Этот Карл Французский был шестым королем, носившим такое имя, тем самым, кто через десять лет сошел с ума и вследствие своего безумия отдал нам Францию.[392]
На этот раз обещанная помощь прибыла. То был довольно большой флот, пришедший из Бреста;[393] он доставил шестьсот рыцарей и тысячу восемьсот пехотинцев под командованием Жанаде Рьё,[394] маршала Франции, и Рено де Анже,[395] командира арбалетчиков.
Флот причалил менее чем в трех милях от деревни, где я живу, дорогой мой Петрус, – другими словами, близ Милфорда.
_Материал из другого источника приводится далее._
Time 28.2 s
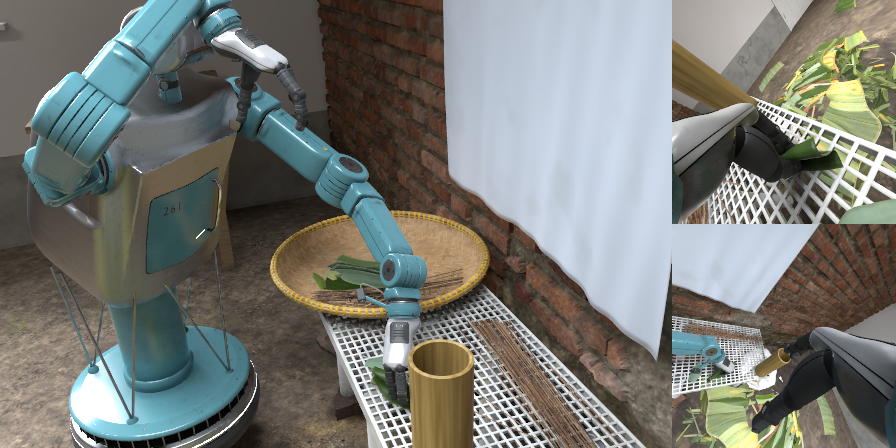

Если бы мне пришлось жить в то время, то с вершины горы, возвышающейся над пасторским домом, я при помощи моей подзорной трубы смог бы рассмотреть каждого из этой маленькой армии, которая присоединилась к восставшим валлийцам, прошла с ними на Кармартен,[396] пересекла Лландовери,[397] и направилась к городу Вустеру[398] в нескольких льё от которого повстанцы и французы встретили английское войско, а оно, вместо того чтобы дать им бой, отступило на холмы, где и стало ждать атаку неприятеля; но валлийцы и французы, вместо того чтобы атаковать врагов, и свою очередь заняли оборону и тоже стали ждать.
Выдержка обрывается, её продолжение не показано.